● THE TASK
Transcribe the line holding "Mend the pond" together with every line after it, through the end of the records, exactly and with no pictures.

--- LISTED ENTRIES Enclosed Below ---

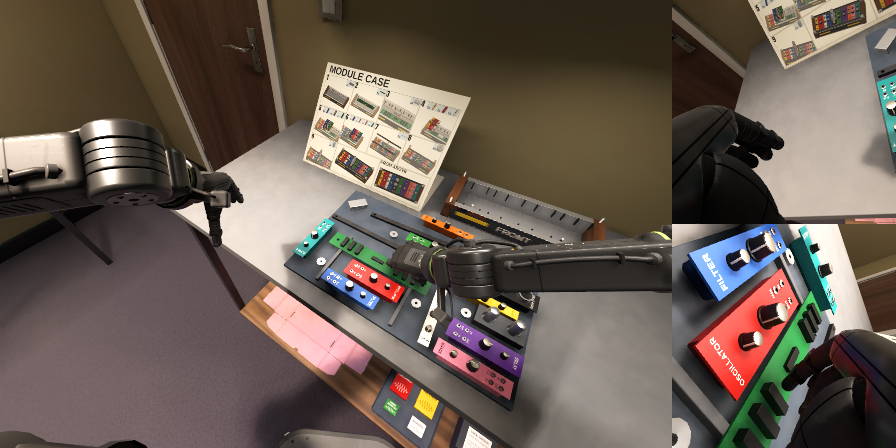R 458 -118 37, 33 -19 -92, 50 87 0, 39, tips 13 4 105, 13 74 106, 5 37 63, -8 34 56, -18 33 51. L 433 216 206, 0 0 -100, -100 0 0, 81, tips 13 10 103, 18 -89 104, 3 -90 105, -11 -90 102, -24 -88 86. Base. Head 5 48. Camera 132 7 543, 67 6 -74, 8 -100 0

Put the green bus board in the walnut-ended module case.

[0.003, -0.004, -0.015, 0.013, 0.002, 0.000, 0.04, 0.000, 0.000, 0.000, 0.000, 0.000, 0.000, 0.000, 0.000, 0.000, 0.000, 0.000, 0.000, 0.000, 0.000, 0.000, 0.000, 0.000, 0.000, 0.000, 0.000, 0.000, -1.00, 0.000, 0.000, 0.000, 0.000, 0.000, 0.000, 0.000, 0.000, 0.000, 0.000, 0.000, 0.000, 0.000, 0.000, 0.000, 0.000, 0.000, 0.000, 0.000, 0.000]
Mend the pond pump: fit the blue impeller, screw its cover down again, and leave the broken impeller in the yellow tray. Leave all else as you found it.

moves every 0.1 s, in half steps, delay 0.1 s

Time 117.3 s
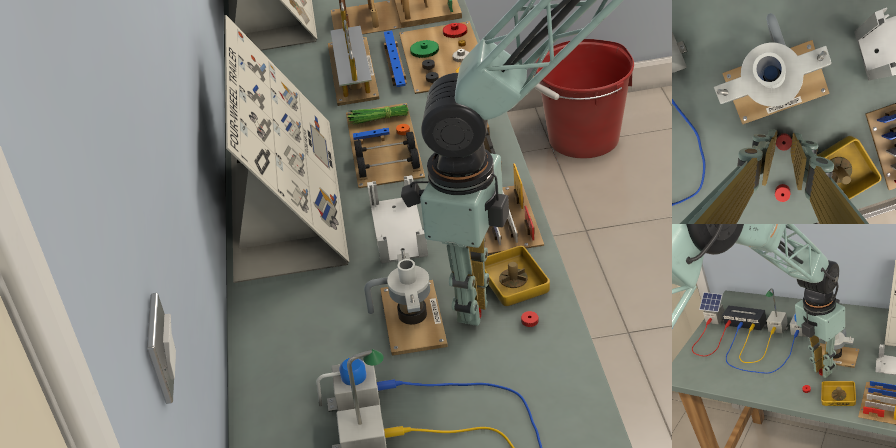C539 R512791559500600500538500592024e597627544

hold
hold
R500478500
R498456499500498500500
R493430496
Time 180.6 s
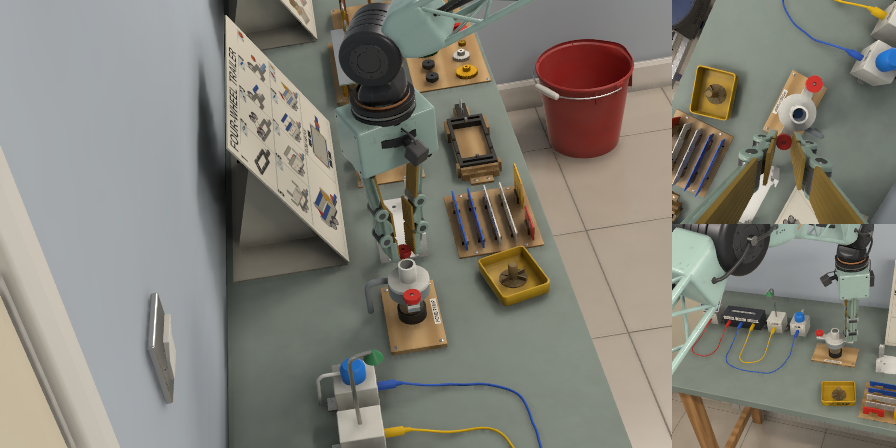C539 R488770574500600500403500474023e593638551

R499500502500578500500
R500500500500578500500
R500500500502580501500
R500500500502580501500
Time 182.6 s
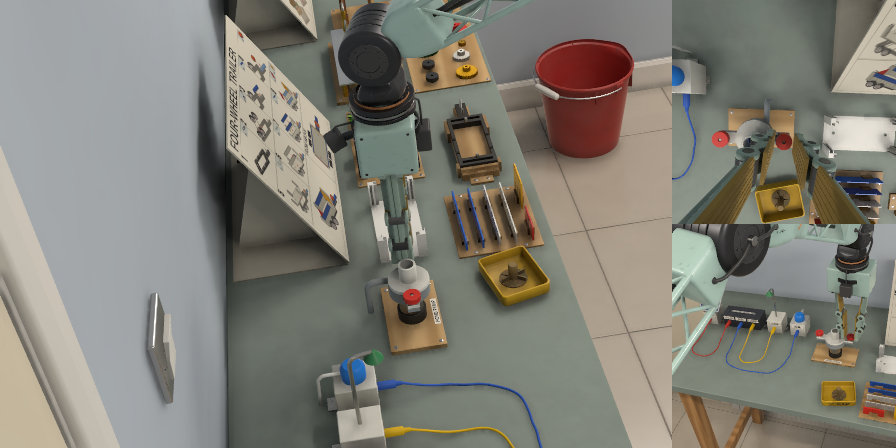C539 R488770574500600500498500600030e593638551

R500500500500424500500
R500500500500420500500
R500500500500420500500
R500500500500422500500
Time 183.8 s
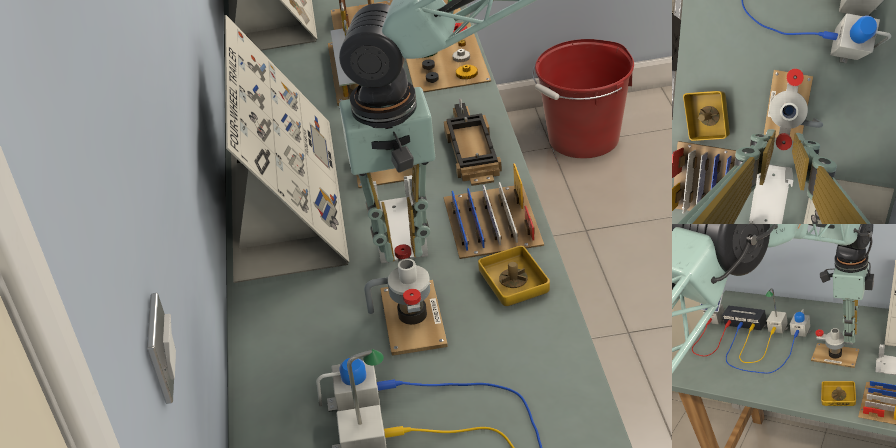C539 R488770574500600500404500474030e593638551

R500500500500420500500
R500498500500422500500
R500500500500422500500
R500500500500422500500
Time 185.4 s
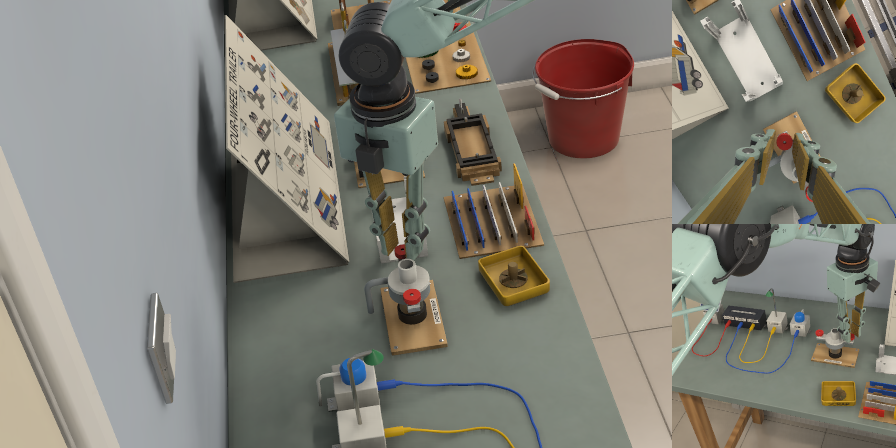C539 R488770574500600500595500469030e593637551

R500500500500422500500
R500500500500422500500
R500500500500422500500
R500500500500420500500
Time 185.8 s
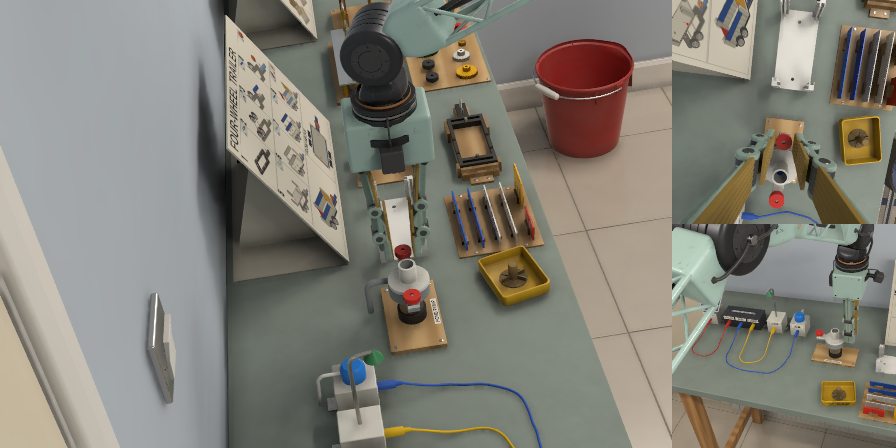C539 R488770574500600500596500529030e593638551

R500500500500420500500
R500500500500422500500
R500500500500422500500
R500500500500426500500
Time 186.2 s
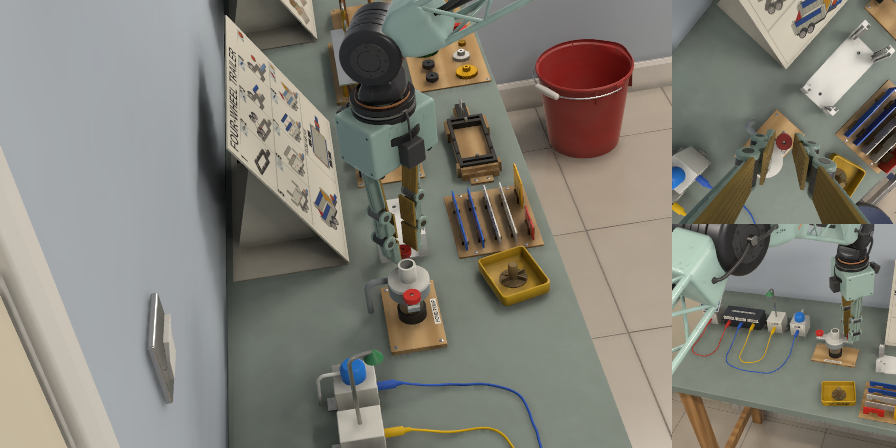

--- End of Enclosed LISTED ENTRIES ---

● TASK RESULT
Mend the pond pump: fit the blue impeller, screw its cover down again, and leave the broken impeller in the yellow tray. Leave all else as you found it.

moves every 0.1 s, in half steps, delay 0.1 s

Time 117.3 s
C539 R512791559500600500538500592024e597627544

hold
hold
R500478500
R498456499500498500500
R493430496
Time 180.6 s
C539 R488770574500600500403500474023e593638551

R499500502500578500500
R500500500500578500500
R500500500502580501500
R500500500502580501500
Time 182.6 s
C539 R488770574500600500498500600030e593638551

R500500500500424500500
R500500500500420500500
R500500500500420500500
R500500500500422500500
Time 183.8 s
C539 R488770574500600500404500474030e593638551

R500500500500420500500
R500498500500422500500
R500500500500422500500
R500500500500422500500
Time 185.4 s
C539 R488770574500600500595500469030e593637551

R500500500500422500500
R500500500500422500500
R500500500500422500500
R500500500500420500500
Time 185.8 s
C539 R488770574500600500596500529030e593638551

R500500500500420500500
R500500500500422500500
R500500500500422500500
R500500500500426500500
Time 186.2 s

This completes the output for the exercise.